New research shows lower blood pressure levels offer stronger, long-term protection from disease

26-Nov-2025

Key points from article :

Blood-pressure targets have steadily fallen over the past several decades, prompting claims that pharmaceutical companies are driving the change. But historical evidence shows the opposite: early medical texts from the 1940s set the bar for “high” blood pressure extremely high—around 180/110—and only worried about hypertension once it caused visible damage. Yet actuarial data from 1925, based on over 700,000 life-insurance records, had already revealed that elevated blood pressure strongly predicted early death, and the risk rose steadily with each increase in pressure.

Scientific momentum shifted with the launch of the Framingham Heart Study in 1948, which found by 1957 that high blood pressure alone significantly increased the risk of heart disease. This led to the first U.S. guidelines in 1977 and a gradual lowering of thresholds through the 1980s and 1990s. A major 2003 analysis in The Lancet, pooling one million adults, showed that cardiovascular risk continues to drop even below the long-established 140 mmHg cutoff—down to at least 115—suggesting that earlier targets were still too high to be fully protective.

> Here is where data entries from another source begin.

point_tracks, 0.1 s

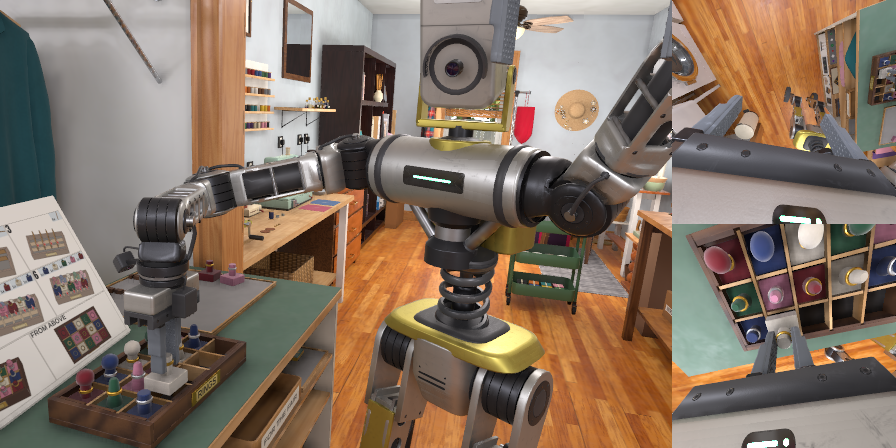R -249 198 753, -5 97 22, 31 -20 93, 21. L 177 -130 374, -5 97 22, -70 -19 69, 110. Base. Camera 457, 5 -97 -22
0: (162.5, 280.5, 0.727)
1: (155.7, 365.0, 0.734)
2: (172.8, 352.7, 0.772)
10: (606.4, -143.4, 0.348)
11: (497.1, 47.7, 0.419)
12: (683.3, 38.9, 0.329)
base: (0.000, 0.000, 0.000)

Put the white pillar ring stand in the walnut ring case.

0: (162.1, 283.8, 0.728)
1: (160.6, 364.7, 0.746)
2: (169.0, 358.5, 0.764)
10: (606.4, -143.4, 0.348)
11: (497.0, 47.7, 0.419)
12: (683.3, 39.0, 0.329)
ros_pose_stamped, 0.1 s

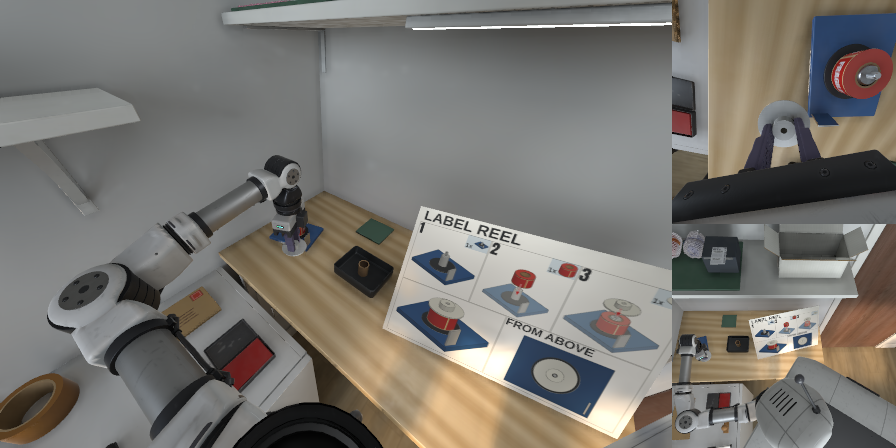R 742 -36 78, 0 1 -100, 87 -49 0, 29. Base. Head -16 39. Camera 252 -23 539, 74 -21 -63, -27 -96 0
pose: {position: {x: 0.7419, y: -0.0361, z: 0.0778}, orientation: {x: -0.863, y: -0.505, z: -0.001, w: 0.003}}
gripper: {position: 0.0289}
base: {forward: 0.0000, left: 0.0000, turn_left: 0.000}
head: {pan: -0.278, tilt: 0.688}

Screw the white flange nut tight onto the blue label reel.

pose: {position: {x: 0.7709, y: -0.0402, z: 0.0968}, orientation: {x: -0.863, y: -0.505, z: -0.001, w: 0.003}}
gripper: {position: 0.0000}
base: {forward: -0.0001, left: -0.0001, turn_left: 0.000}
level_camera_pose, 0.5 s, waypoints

More recent clinical trials have strengthened this picture. The SPRINT trial (New England Journal of Medicine) demonstrated that lowering systolic blood pressure to below 120 rather than 140 reduced the risk of heart attacks, strokes, and cardiovascular death by 27%, and cut overall mortality by 25%. A large trial in China reached similar conclusions across a more diverse population, including people with diabetes and prior stroke. Additional analyses even show cognitive benefits, with lower blood-pressure targets associated with a reduced risk of dementia.

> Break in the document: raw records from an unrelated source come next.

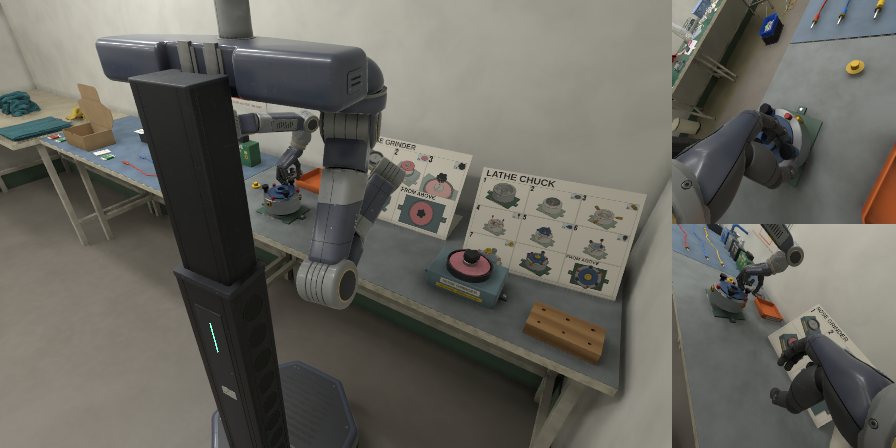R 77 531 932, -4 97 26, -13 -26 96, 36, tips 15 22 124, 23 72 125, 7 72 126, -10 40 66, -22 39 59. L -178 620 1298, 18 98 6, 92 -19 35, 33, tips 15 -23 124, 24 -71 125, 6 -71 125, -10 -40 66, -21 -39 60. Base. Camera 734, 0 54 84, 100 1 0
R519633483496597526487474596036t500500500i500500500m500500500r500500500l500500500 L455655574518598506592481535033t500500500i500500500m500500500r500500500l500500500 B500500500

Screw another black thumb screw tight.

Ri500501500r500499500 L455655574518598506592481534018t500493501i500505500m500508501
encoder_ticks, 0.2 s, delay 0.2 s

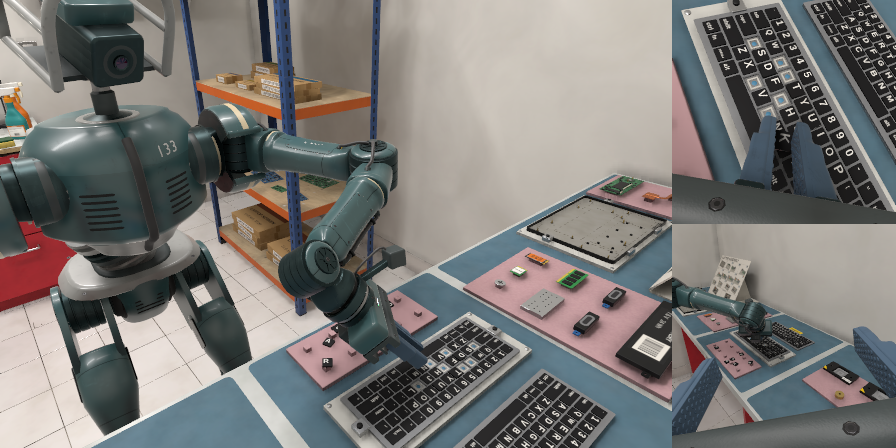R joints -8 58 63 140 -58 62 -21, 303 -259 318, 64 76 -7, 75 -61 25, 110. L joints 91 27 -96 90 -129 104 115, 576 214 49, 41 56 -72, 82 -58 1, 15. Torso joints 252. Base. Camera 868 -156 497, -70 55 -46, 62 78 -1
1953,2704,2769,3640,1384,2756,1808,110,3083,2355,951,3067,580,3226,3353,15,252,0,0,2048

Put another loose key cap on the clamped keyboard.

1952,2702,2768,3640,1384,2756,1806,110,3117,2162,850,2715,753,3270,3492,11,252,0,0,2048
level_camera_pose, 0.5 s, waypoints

New 2024–2025 guidelines keep the same definitions for elevated blood pressure and hypertension but push for earlier intervention and more ambitious targets—ideally under 120 mmHg for those at higher cardiovascular risk. Lifestyle strategies such as reducing salt intake (including the use of salt substitutes) and achieving at least 5% weight loss play a central role, with medications recommended sooner if goals aren’t met. The article concludes that falling blood-pressure targets are not the result of a conspiracy but of overwhelming evidence that lower pressures offer better protection for the heart, brain, and lifespan.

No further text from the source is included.